On 3 May 2021, the Treasurer announced further insolvency law reform involving how trusts are treated, the ‘insolvent trading safe-labour changes and a moratorium on collection actions whilst a scheme of arrangement is in force. It will also increase the size of the debt, that can trigger a ‘statutory demand’ for payment (on pain of winding up) from $2,000 to $4,000.

See below for further details.

[Tax Month – May 2021]

 


 

On Monday 3.5.21, the Treasurer announced that the Government is looking at more measures “to further simplify and streamline” insolvency law by:

  • consulting on how trusts, which are commonly used by small businesses, are treated under insolvency law.
  • reviewing whether the insolvent trading safe-harbour provisions, which were introduced in 2017, remain ‘fit for purpose’. They were designed to promote a “culture of entrepreneurship and innovation” by providing “breathing space” for distressed businesses.
  • consulting on improving schemes of arrangement processes to better support businesses, including the introduction of a moratorium on creditor enforcement while schemes are being negotiated.

Importantly, the Treasurer also announced that the threshold at which creditors can issue a statutory demand on a company will be increased from $2,000 to $4,000.

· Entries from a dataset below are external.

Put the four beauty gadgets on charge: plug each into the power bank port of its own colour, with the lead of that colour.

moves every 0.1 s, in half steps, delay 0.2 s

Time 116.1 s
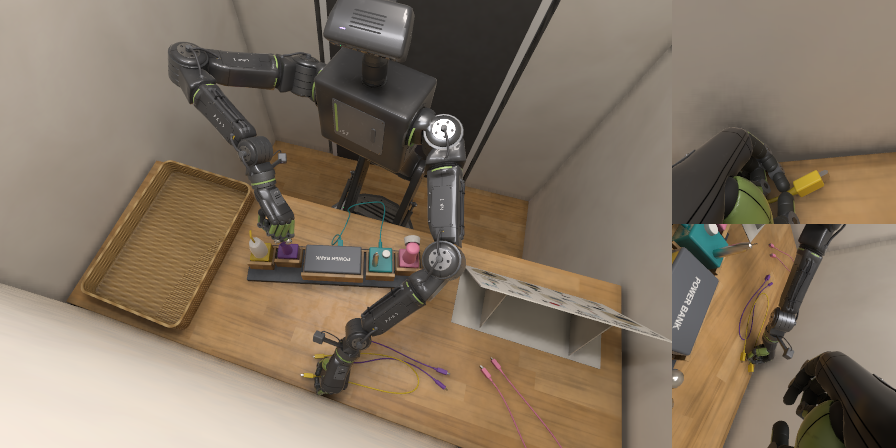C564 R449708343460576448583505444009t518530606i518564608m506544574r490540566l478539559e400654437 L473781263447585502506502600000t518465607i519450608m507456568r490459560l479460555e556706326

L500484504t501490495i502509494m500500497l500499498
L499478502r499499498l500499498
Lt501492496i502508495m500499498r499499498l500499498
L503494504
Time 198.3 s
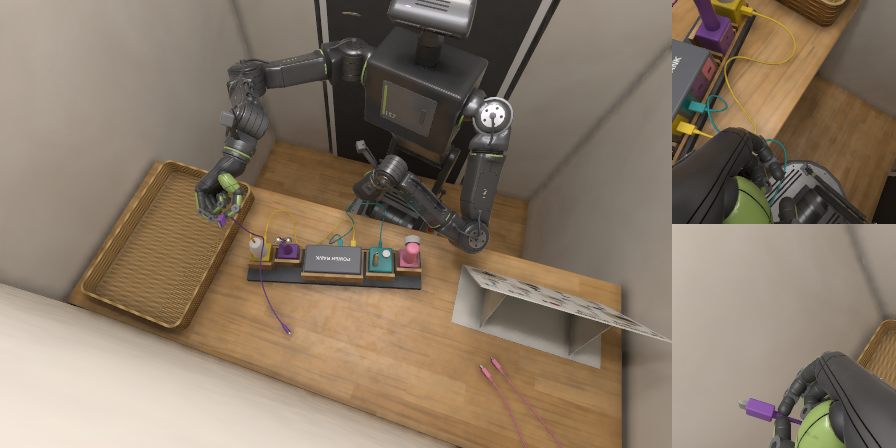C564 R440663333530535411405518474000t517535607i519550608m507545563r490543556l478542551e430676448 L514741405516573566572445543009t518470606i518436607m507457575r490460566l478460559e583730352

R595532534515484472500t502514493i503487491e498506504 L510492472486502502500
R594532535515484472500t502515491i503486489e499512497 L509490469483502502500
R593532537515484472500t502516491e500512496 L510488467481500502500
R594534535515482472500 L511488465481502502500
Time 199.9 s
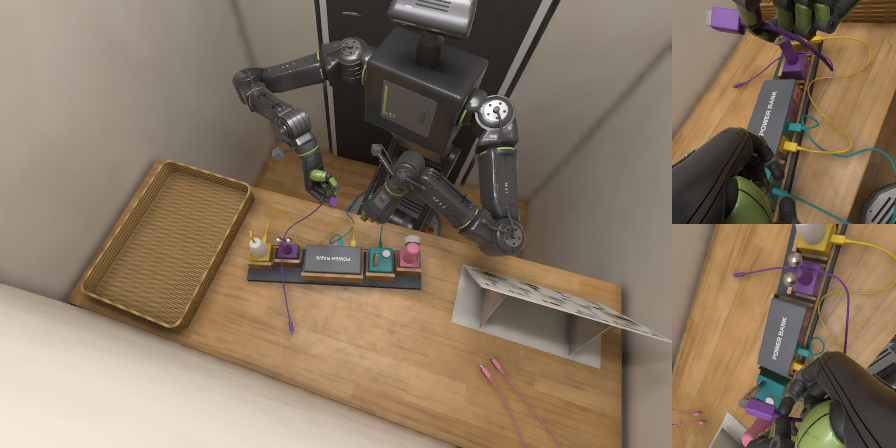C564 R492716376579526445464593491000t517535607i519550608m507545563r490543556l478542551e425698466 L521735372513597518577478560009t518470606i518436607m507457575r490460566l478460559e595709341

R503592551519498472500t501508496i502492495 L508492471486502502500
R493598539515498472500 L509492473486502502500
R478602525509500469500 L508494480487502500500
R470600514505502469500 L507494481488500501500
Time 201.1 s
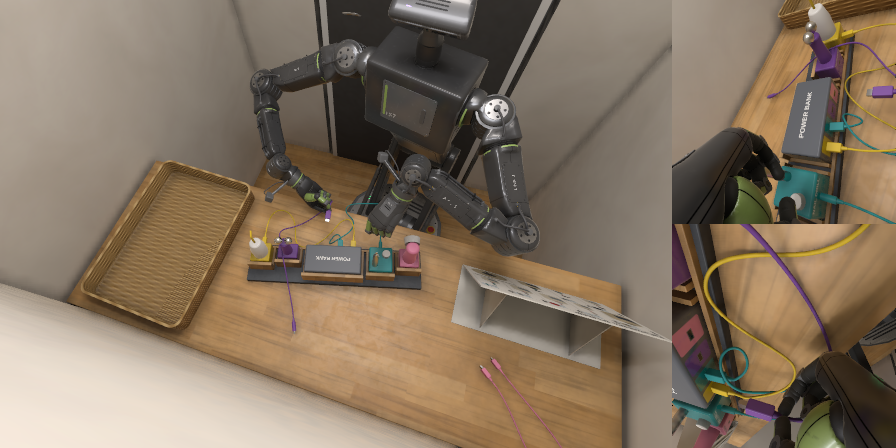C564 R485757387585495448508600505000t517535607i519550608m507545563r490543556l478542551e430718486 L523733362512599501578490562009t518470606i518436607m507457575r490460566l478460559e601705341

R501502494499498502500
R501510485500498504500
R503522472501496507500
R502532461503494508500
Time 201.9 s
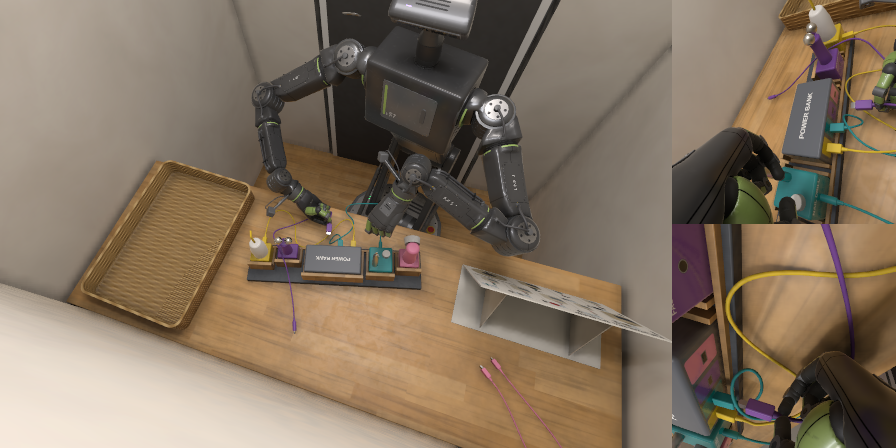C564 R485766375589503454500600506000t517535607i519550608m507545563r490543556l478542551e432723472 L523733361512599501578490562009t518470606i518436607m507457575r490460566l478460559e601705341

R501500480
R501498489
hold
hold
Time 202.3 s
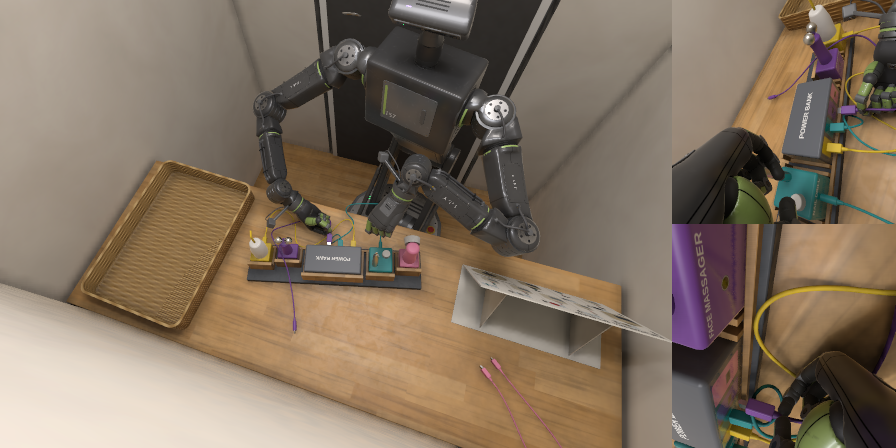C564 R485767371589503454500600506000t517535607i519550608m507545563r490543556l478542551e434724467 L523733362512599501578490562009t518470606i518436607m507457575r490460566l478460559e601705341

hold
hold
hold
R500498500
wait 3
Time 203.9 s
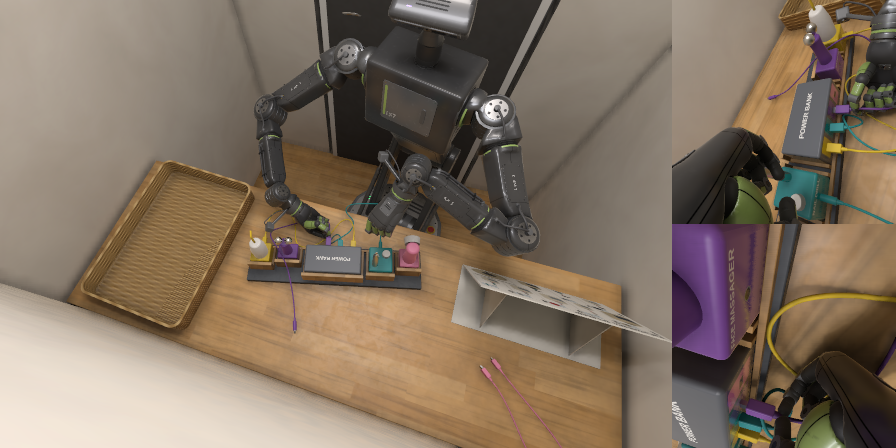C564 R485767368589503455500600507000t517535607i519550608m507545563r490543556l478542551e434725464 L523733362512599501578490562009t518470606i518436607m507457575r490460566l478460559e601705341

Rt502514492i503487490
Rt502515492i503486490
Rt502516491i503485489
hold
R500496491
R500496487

In the 2020–21 Budget, the Government announced the most significant reform to Australia’s insolvency framework in 30 years. These reforms came into effect on 1 January 2021 and created a new simplified restructuring and liquidation process for small companies and has given directors the control and flexibility they need to either restructure or wind down operations. The Government says it remains committed to further simplifying and streamlining insolvency law so that viable businesses that do encounter economic challenges have the opportunity to restructure and go on trading.